There was a moment’s silence. ‘That’s the thing. They seem to think that it’s probably knocked me down a step or two. Increased the decline.’

‘But that can’t happen overnight?’

‘It can, apparently. Maybe not quite literally. But sometimes it happens unexpectedly quickly. It can go for years with nothing or not much, and then – wham.’

‘What kind of wham?’ she said. ‘In your case, I mean.’

‘Shit, I don’t even know exactly. It’s partly my mobility. I can still walk, but it’s getting worse. I walk more than a few steps, I’m knackered. I try to walk too fast, I feel like I’m going to fall over. Christ, I do fall over . . .’

She could tell from his expression that this wasn’t all of it, or even perhaps the worst of it. ‘What else?’

‘It’s my brain,’ he said. ‘My mind. I feel like I’m in a fog. I can’t think straight. Things that used to make sense don’t any more.’ He paused, frowning, as if he was trying to get his description exactly right. ‘I don’t remember things,’ he said. ‘I don’t mean big things, important things. It’s the small stuff. Things people said, things I did only a few minutes ago. I can be in the middle of something and not know why I’m doing it.’

‘We’re all like that,’ she said. ‘It’s called getting older. You’re just imagining it. I’ve see no signs of anything like that.’

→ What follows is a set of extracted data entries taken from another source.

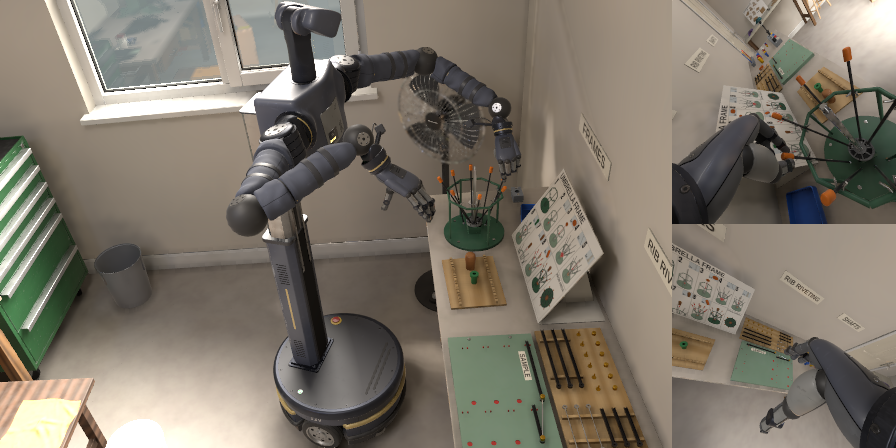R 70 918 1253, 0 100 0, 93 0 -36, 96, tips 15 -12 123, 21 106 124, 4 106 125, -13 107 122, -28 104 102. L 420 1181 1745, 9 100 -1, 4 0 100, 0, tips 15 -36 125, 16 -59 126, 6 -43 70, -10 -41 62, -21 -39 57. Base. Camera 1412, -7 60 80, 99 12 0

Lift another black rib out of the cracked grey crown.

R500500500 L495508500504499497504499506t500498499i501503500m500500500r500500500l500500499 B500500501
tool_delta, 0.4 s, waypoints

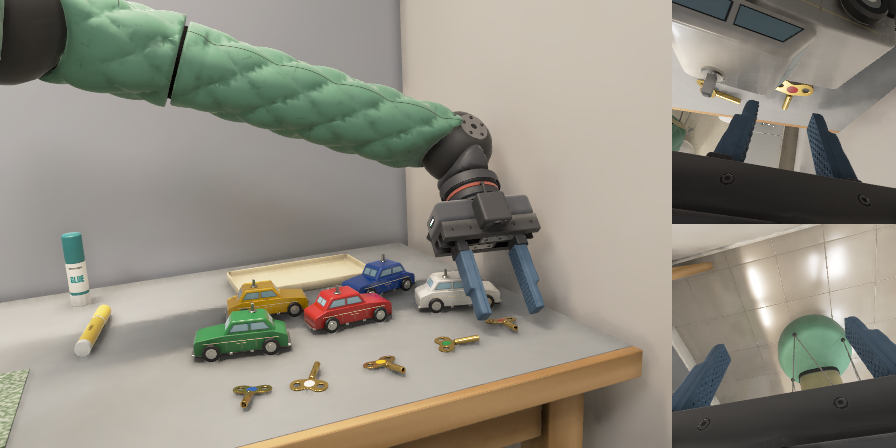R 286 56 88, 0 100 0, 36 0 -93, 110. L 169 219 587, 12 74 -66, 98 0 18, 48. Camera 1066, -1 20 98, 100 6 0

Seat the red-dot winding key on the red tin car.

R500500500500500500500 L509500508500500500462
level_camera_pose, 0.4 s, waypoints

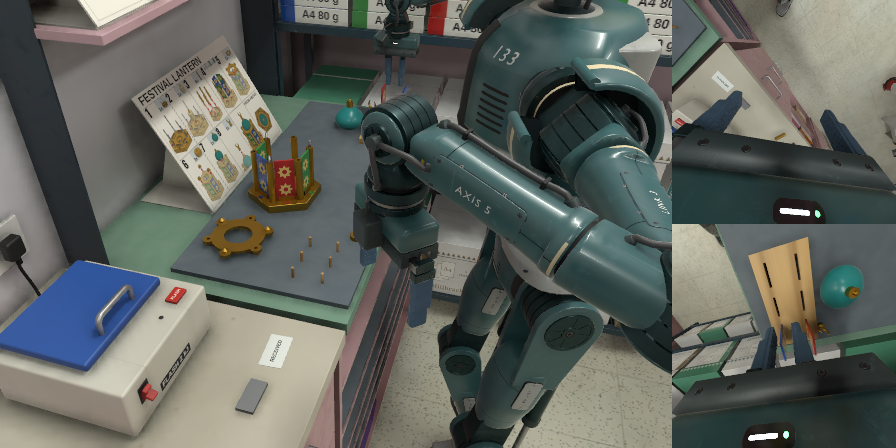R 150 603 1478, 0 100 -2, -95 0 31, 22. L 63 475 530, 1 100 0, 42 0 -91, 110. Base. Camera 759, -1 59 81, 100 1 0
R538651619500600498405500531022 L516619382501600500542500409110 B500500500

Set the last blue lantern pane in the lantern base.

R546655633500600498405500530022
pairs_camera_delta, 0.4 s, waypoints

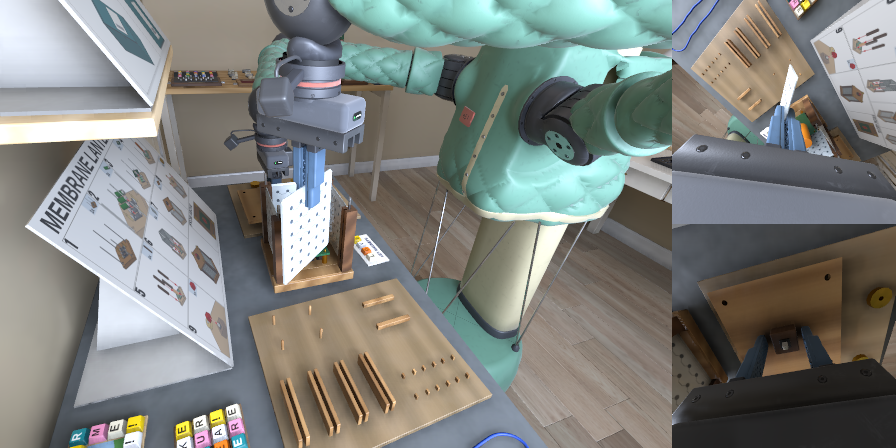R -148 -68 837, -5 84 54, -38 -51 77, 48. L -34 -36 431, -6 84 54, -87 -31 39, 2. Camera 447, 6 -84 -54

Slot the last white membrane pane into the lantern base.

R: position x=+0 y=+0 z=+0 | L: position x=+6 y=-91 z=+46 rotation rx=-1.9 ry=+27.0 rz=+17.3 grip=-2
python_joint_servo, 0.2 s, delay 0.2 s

‘You’ve not been here,’ he pointed out, and for once it sounded like something more than his usual reproach.

‘But it doesn’t affect your mind – your mental abilities. That’s not the way it works.’ She thought back to all the material they’d pored through when he’d first been diagnosed.

‘It can,’ he said. ‘It does. In around 10 per cent of cases, it does exactly that.’

‘Yes, but that’s minor stuff,’ she said. ‘I remember reading about all that. Stumbling over your words. Being a bit forgetful. Jesus, like I say, that’s me already.’

‘That’s usually the way it works,’ he said. ‘But they reckon that sometimes – rarely, but sometimes – it can be more. Sometimes it can be much more serious. It all depends on which parts of the brain have been affected. It’s the luck of the draw. Fucking Russian roulette. But they’re concerned about it. They’re going to do tests. You know – what do they call them? Psychometrics.’

‘If you can remember a word like psychometrics, you can’t be doing too badly.’ Her mind went back to Winsor, his batteries of psychological instruments, his relentless game-playing.